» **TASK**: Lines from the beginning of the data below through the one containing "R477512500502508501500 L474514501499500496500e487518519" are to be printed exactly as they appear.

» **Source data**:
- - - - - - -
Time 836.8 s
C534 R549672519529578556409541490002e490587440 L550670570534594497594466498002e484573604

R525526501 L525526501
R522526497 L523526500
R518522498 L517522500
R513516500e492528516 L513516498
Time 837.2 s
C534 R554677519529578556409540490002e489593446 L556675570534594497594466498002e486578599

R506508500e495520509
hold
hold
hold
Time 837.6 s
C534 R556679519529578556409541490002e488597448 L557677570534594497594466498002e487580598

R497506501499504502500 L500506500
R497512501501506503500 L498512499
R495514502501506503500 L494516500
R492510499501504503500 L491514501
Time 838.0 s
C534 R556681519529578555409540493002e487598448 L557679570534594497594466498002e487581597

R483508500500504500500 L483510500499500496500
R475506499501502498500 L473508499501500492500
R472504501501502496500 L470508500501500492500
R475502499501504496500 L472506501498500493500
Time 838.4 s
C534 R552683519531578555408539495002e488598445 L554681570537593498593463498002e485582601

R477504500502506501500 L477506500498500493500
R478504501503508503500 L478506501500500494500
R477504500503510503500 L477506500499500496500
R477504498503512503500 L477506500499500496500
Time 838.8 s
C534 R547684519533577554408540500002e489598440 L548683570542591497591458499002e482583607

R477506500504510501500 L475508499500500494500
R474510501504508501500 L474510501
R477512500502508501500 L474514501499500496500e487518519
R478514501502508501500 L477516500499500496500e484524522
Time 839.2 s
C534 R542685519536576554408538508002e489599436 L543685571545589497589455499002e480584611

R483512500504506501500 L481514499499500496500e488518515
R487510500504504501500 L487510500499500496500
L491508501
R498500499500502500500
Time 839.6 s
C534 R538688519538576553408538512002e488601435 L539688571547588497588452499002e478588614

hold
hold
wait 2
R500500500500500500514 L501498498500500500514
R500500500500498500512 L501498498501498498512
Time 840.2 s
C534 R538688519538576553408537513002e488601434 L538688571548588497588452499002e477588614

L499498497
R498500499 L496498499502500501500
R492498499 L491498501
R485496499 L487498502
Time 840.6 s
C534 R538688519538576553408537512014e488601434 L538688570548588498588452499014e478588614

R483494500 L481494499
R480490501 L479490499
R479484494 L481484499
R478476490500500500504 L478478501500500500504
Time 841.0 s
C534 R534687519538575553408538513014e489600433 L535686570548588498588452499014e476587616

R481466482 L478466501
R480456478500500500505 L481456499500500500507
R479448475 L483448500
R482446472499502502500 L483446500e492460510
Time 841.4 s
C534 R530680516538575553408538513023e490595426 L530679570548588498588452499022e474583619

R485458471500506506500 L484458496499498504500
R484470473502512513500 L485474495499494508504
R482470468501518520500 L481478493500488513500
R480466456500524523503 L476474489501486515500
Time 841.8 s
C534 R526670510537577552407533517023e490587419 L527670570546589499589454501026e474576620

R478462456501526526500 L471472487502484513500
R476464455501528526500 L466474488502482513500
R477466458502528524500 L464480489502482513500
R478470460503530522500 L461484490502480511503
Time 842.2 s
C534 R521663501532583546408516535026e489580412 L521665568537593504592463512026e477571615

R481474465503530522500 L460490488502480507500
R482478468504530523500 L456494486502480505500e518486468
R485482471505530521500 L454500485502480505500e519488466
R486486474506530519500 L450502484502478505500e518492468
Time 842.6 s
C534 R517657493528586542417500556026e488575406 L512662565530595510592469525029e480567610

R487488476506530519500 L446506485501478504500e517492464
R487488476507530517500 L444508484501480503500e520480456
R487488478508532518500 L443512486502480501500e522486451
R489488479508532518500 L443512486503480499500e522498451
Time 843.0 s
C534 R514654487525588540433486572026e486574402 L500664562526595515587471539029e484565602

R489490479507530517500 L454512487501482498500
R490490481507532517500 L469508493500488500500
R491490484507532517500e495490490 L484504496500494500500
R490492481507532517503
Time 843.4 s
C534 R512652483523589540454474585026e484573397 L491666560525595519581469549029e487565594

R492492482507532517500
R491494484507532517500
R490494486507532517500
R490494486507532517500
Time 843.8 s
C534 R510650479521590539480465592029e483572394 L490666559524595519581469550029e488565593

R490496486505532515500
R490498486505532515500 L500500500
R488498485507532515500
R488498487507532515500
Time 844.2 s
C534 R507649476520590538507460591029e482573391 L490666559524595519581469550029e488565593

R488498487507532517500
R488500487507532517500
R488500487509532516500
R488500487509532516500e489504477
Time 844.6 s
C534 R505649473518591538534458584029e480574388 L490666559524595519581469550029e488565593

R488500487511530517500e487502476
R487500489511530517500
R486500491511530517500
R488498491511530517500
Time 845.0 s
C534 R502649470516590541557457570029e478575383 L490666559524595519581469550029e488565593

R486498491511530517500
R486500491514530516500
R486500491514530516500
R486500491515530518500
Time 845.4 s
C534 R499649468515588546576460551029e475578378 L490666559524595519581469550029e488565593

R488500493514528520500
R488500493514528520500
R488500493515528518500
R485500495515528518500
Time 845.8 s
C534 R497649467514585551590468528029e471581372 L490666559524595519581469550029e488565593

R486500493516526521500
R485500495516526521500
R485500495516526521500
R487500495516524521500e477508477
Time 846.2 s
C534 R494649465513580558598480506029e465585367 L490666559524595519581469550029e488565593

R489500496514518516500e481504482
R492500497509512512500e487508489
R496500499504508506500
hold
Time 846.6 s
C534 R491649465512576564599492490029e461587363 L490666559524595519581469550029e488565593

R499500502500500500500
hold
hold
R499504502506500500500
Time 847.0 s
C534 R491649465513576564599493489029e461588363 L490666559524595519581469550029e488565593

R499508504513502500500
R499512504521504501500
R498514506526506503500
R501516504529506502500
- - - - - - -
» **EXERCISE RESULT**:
Time 836.8 s
C534 R549672519529578556409541490002e490587440 L550670570534594497594466498002e484573604

R525526501 L525526501
R522526497 L523526500
R518522498 L517522500
R513516500e492528516 L513516498
Time 837.2 s
C534 R554677519529578556409540490002e489593446 L556675570534594497594466498002e486578599

R506508500e495520509
hold
hold
hold
Time 837.6 s
C534 R556679519529578556409541490002e488597448 L557677570534594497594466498002e487580598

R497506501499504502500 L500506500
R497512501501506503500 L498512499
R495514502501506503500 L494516500
R492510499501504503500 L491514501
Time 838.0 s
C534 R556681519529578555409540493002e487598448 L557679570534594497594466498002e487581597

R483508500500504500500 L483510500499500496500
R475506499501502498500 L473508499501500492500
R472504501501502496500 L470508500501500492500
R475502499501504496500 L472506501498500493500
Time 838.4 s
C534 R552683519531578555408539495002e488598445 L554681570537593498593463498002e485582601

R477504500502506501500 L477506500498500493500
R478504501503508503500 L478506501500500494500
R477504500503510503500 L477506500499500496500
R477504498503512503500 L477506500499500496500
Time 838.8 s
C534 R547684519533577554408540500002e489598440 L548683570542591497591458499002e482583607

R477506500504510501500 L475508499500500494500
R474510501504508501500 L474510501
R477512500502508501500 L474514501499500496500e487518519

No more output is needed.